Eight Ways Case Competitions Can Enhance Your Business Degree


Posted January 18, 2016 by Giselle Weybrecht - Author, Advisor, and Speaker - Sustainability and Business

If you think a business degree is just about taking classes, think again. Schools offer students a wide range of additional hands-on opportunities to apply what they’re learning—and innovative case competitions are one of those activities. During these short events, teams of students are invited to analyze a particular business challenge, provide pioneering ideas and solutions to that challenge, and present them to a panel of distinguished judges, who are often senior leaders at companies from around the world.

But completing a business degree is tough enough; why add to your workload? Although they might not be a required part of your curriculum, case competitions are well worth considering. In addition to encouraging your creativity, case competitions offer the following benefits:

  1. Networking: Not only is this a chance to learn from your teammates but also to meet and mingle with business students on other competition teams from around the world going through the same experience.

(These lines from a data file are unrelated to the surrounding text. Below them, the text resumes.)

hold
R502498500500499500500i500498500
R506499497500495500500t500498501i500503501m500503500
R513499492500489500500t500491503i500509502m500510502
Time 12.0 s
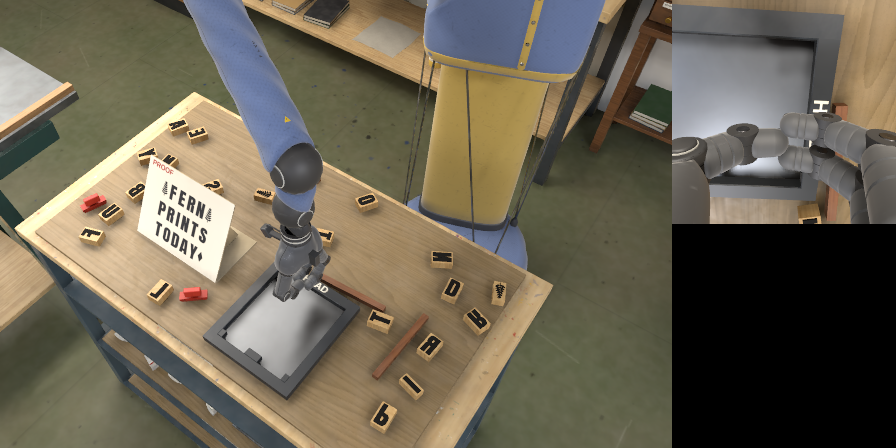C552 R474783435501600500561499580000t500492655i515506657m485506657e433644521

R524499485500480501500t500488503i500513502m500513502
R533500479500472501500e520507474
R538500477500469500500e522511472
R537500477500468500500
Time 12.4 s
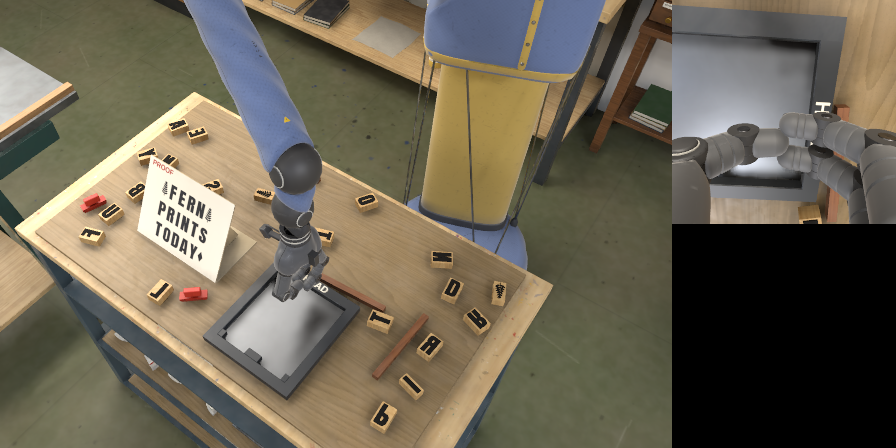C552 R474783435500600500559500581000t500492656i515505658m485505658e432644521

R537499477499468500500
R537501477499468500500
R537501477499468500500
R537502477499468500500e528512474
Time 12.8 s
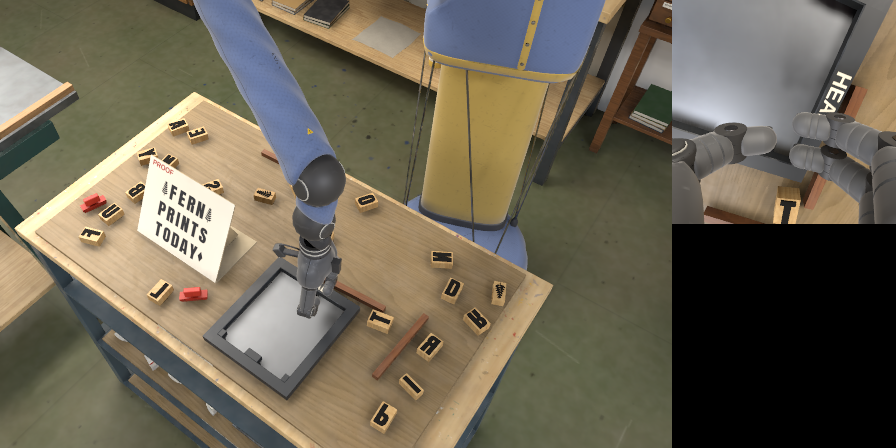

    Case in Point: The Asian Business Case Competition, organized by students from Nanyang Business School in Singapore, is aimed at undergraduate business students. Cases are centered on an Asian-based organization; for example, this year’s challenge with the Sustainable Energy Association of Singapore was to transform Singapore into a hub for sustainable recycling and waste-to-energy technologies.

  2. Travel: Most case competitions include the opportunity to attend either the whole competition or just the finals on the host school’s campus. Here’s your ticket to visit that city you’re hoping to work in post-graduation! Better yet, this is a great opportunity to learn more about different cultures and business realities.

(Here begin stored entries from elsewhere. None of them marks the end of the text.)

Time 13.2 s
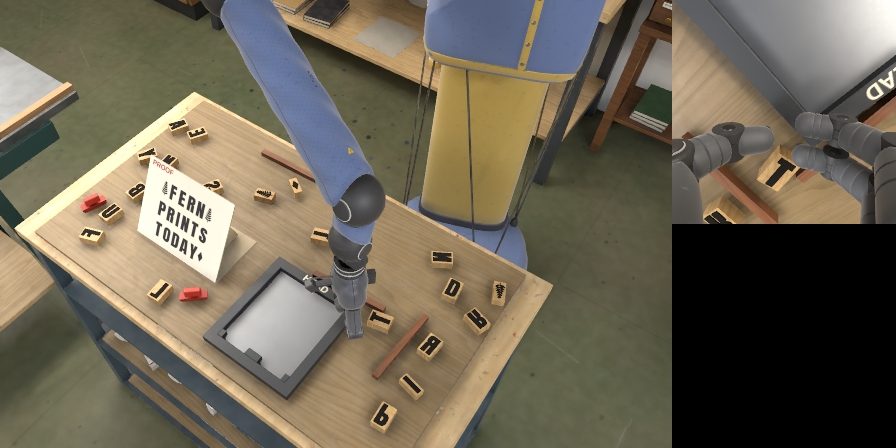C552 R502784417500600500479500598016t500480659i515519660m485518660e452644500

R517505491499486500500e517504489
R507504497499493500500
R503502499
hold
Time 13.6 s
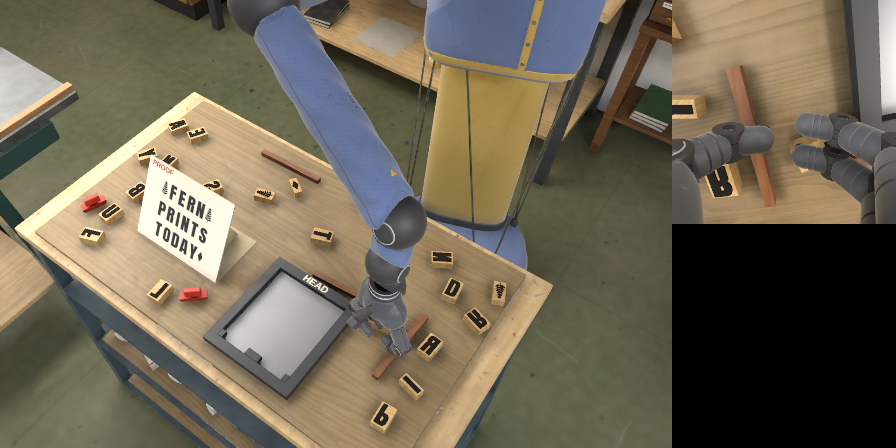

    Case in Point: The Champions Trophy Case Competition, founded by the University of Auckland Business School, brings together 12 undergraduate universities for a week-long event in New Zealand. The competition takes place over three preliminary rounds and one final round, and all cases are based on national business challenges.

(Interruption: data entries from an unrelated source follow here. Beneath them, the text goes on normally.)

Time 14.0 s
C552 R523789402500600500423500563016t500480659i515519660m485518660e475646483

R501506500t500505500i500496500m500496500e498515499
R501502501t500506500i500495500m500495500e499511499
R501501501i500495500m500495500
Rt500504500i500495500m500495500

  3. Experience: Case competitions are an excellent way to gain additional experience in a particular industry of interest, especially if you’re looking to change careers. Competitions focus in on every imaginable business topic, from marketing and finance to industry-specific competitions including real estate and healthcare.

    Case in Point: Michigan Ross School of Business’s Energy Club hosts an annual Renewable Energy Case Competition every year in December. Teams of MBA students from around the world compete to solve one of the many significant challenges facing the renewable energy industry today. Last year the sponsor was General Electric, and teams competed to devise go-to-market strategies for behind-the-meter and grid-scale solutions for battery storage.

  4. Applying Knowledge: Taking part in case competitions enables you to apply the knowledge you’re learning in the classroom to an actual business challenge, as well as gain experience presenting the solution to a high-level jury.

    Case in Point: Aspen Case Competition brings together students from 25 different business schools to tackle a case study requiring innovative thinking at the intersection of corporate profitability and positive social and environmental impacts. Last year’s case looked at creating new corporate responsibility metrics for insurance and asset management company AXA.

  5. Jobs/Internships: Most case studies are either sponsored by or include the involvement of local and international companies. Winning these, or even impressing particular judges, can result in invaluable networking opportunities with specific companies you may be interested in working with post-graduation.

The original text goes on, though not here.